His Name is Peregrin, a Very Valiant Man.

Thus declares Gandalf when challenged by the guards of the Rammas Echor, the defence that surrounds the fields of the Pelennor, the fertile farm lands that lie before the great city of Minas Tirith. Ingold, their commander, recognises Gandalf who has been to the city many times but who is his small companion? Gandalf replies:

“As for valour, that cannot be computed by stature. He has passed through more battles and perils than you have, Ingold, though you be twice his height; and he comes now from the storming of Isengard, of which we bear tidings, and great weariness is on him, or I would wake him. His name is Peregrin, a very valiant man.”

A few weeks ago we thought about the journey of Samwise Gamgee from simple gardener to mighty warrior. By doing so we did not seek to diminish the calling of gardener. Sam will return to his gardens gladly but he will be a kingly gardener even as Faramir will be a kingly gardener as Prince of Ithilien, the Garden of Gondor. The journey to manhood must pass through hardship, peril and battle. Such a journey will make a boy a warrior and perhaps a lover and a wise teacher too; and if the journey is continued until its ending it will make the man kingly.

Pippin began the journey as a boy. His ambition on its second full day, even after the first encounters with the Ringwraiths, was limited to spending as much time as possible in The Golden Perch at Stock in the East Farthing of the Shire and enjoying its excellent beer. That day lies just a few short months ago in the past and Pippin will never lose the boyishness that will always make him so attractive but since that day he has passed through the attack upon the camp below Weathertop, the fall of Gandalf at the Bridge of Khazad-dûm, the time he spent as a prisoner of the orcs of Isengard and then the time with Treebeard and the storming of Isengard. And last and as significant as all of these there is the humiliation that he suffered before the ravenous gaze of Sauron when he looked into the Seeing Stone of Orthanc.

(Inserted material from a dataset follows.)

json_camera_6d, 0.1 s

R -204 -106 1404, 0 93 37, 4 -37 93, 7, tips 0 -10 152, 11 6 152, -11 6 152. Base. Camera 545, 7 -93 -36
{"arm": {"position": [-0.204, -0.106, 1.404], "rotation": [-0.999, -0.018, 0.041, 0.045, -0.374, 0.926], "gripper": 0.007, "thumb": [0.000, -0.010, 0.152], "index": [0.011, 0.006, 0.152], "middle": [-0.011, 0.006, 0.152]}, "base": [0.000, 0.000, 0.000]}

All of these things have transformed Pippin, not by some kind of magical action that happens simply when a person passes through hardship and failure but by the wisdom that is learnt through such experience. Pippin is a little sadder and much wiser through what he has learnt so he declares:

“I am a hobbit and no more valiant than I am a man, save perhaps now and again by necessity.”

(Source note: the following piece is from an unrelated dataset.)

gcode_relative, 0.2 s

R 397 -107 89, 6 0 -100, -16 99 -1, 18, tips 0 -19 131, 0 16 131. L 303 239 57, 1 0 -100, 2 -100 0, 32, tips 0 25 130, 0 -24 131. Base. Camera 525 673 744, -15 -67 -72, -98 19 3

Ingold immediately recognises that these are words spoken by a true warrior one who has truly learnt the lessons of hardship. A boy would try to convince others of his courage by boastfulness. Pippin is no longer a boy.

The words that Gandalf spoke were not just intended for Ingold and his men but for Pippin also. Gandalf knows that whatever lies ahead Pippin will need great courage. In calling Pippin a man he calls him to manly deeds and bearing. Pippin may make light of all that he has been through. He is more aware of what he owes to the courage of Boromir and his humiliation with the Palantir than he is of any deed he may have performed but his back is a little straighter and he stands a little taller because of Gandalf’s words. Perhaps we should say especially because they are Gandalf’s words. Pippin will remember Gandalf’s angry rebukes.  A boy usually needs the blessing, the approval of a wise father in order to become a true man. “You are my Son, the beloved; with you I am well pleased.” Pippin has received a father’s blessing. He is Peregrin, a very valiant man.

5 thoughts on “His Name is Peregrin, a Very Valiant Man.

  1. I love the clear depiction in the quote you pull – “I am a hobbit and no more valiant than I am a man, save perhaps now and again by necessity.” – of how humility is truly a form of confidence and self-possession. Wonderful post, as ever.

    • Pippin does stand against Nietzsche here (the slave religion) and certain contemporary followers of Nietzsche (a certain presidential candidate comes to mind here!) True humility needs to reclaim this confidence and self-possession.

  2. Hi Rev. Winter, I am enjoying your insightful posts as you journey through Middle-earth, and we are glad to follow you. Love what you have said about Frodo and Sam and Gollum and Faramir especially, and also what you say here about Pippin growing up. You started out saying you had given up the idea of writing a book on LOTR but could do blog posts. I submit to you that you are in the process right now of writing a wonderful book – these posts that you should publish as a book. I would definitely buy it and so would your other followers. Go for it!

    Namarie, God bless, Anne Marie 🙂

    • Many thanks for your kind comment, Anne Marie. I do find the conversation that a blog encourages very energising. I started writing this back in 2012 originally posting on a website I created for my work. When I look back at those early posts I realise that my relationship with Tolkien’s tale has deepened. I am working on those now. Many thanks for your encouragement to keep going.

  3. Ach, my heart. The constant theme of the greatness of the small and the significance of the “insignificant” in Tolkien’s work never, ever fails to pierce right through me. Perhaps because the world is always clamoring the opposite ideas, and I always need reminders of the truth. Or perhaps it is simply a poignant theme no matter the environment.

    I love the comparison of Gandalf’s rebukes with his exhortation and approval. Wow.